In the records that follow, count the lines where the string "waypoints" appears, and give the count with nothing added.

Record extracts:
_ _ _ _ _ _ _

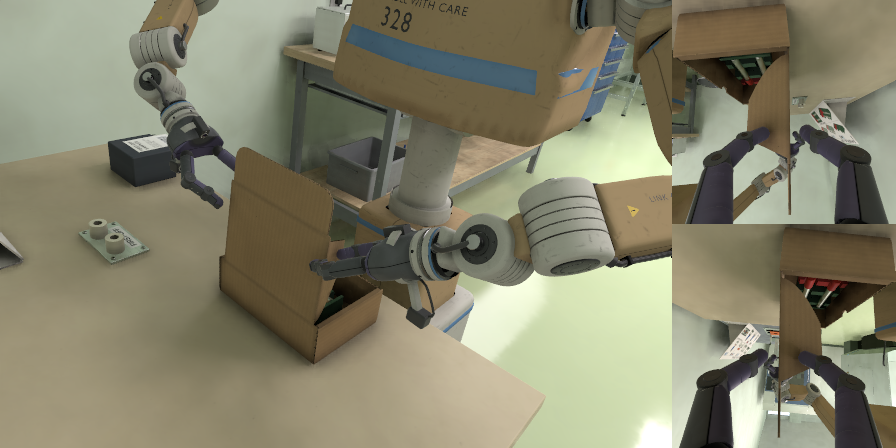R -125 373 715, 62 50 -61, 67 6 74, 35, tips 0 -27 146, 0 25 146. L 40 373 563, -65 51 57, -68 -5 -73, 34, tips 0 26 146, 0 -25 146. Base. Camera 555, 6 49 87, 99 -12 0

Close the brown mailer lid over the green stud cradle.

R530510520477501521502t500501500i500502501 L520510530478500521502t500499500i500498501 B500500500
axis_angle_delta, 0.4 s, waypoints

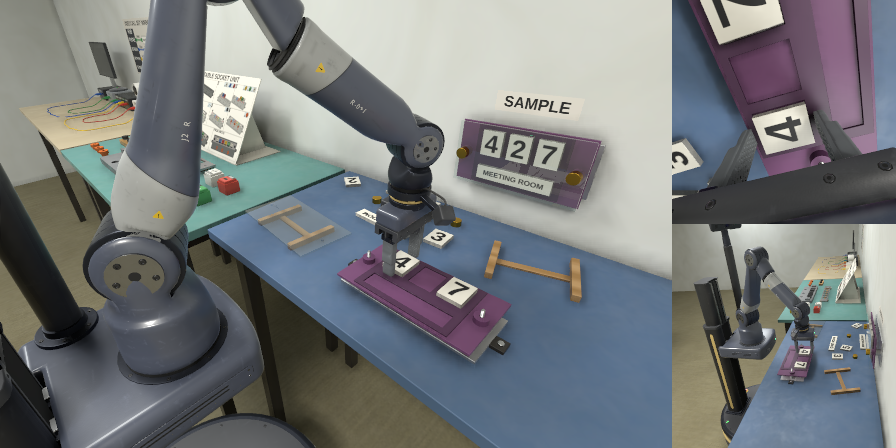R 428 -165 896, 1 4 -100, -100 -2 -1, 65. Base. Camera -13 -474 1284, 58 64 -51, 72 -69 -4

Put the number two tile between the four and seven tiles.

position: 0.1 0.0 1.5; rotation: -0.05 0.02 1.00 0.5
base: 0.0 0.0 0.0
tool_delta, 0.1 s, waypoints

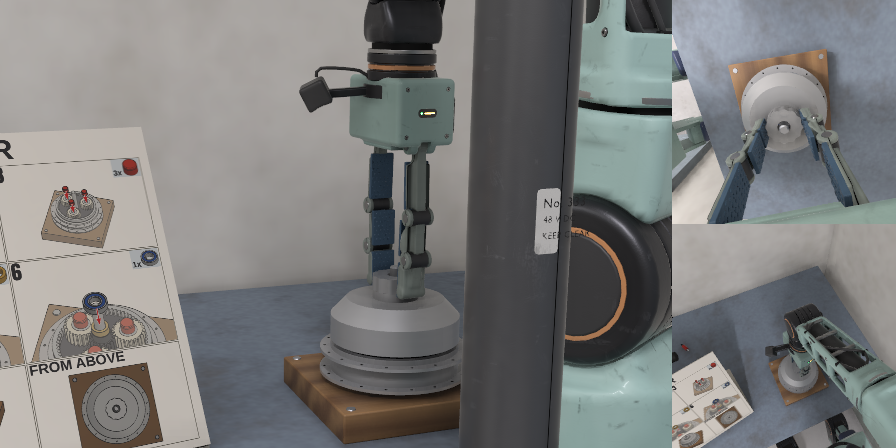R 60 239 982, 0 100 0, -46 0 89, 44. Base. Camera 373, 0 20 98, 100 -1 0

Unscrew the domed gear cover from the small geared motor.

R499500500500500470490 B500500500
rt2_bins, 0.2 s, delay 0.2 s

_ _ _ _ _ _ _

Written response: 2